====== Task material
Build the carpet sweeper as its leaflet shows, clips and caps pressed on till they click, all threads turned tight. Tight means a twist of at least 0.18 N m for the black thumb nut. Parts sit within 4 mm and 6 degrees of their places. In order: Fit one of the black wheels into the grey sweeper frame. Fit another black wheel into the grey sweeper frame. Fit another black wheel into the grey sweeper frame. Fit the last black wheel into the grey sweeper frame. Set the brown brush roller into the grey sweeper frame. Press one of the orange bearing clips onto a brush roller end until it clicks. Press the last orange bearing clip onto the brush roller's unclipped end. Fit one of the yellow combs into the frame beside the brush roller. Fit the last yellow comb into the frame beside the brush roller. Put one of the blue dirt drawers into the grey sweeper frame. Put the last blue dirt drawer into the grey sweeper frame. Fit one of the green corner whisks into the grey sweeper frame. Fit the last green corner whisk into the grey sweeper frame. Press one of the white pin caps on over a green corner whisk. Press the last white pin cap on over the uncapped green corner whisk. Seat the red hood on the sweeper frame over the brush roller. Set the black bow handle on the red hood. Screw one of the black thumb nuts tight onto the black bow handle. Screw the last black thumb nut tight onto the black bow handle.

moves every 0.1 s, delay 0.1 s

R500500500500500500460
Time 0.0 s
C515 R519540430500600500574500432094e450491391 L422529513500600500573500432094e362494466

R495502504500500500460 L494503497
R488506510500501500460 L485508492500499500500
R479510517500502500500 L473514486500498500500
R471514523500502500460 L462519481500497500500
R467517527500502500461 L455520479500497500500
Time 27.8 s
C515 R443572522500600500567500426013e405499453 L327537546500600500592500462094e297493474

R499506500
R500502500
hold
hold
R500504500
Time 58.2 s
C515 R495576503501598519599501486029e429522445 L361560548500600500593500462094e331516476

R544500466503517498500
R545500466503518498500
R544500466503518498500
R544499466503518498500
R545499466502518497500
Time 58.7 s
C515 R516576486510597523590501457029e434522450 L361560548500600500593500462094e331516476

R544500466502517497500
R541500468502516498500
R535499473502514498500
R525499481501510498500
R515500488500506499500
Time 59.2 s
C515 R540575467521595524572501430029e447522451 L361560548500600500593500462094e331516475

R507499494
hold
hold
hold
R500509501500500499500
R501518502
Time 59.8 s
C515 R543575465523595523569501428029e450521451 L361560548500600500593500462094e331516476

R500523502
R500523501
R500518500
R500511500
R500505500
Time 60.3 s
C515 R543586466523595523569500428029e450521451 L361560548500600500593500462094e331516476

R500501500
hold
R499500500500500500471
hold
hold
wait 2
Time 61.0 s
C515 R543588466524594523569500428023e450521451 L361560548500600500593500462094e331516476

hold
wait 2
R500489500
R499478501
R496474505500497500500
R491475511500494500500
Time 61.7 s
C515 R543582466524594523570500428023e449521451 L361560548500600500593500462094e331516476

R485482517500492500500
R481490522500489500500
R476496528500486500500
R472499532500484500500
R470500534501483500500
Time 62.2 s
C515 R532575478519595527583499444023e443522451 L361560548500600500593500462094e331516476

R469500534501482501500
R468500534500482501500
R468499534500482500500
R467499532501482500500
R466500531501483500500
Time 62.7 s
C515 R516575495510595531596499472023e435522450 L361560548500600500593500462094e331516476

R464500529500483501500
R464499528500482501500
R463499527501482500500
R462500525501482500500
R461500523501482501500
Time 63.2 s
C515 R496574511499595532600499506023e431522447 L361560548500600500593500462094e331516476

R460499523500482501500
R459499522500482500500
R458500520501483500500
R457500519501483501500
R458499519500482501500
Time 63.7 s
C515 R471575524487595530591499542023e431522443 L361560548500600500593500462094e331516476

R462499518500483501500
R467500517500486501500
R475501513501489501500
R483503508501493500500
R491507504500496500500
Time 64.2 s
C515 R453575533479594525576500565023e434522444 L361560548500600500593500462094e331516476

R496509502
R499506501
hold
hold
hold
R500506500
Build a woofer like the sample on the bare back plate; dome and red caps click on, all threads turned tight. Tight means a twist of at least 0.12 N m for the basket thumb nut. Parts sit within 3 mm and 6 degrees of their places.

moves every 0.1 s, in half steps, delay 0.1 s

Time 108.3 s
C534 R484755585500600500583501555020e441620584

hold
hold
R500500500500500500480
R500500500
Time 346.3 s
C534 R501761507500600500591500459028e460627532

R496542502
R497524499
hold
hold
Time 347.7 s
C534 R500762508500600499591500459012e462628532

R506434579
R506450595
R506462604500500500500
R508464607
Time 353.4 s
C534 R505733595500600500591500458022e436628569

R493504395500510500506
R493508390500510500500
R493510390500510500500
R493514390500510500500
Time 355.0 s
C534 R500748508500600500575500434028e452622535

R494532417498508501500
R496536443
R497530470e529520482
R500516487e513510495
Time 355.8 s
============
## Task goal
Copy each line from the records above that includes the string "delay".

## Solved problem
moves every 0.1 s, delay 0.1 s
moves every 0.1 s, in half steps, delay 0.1 s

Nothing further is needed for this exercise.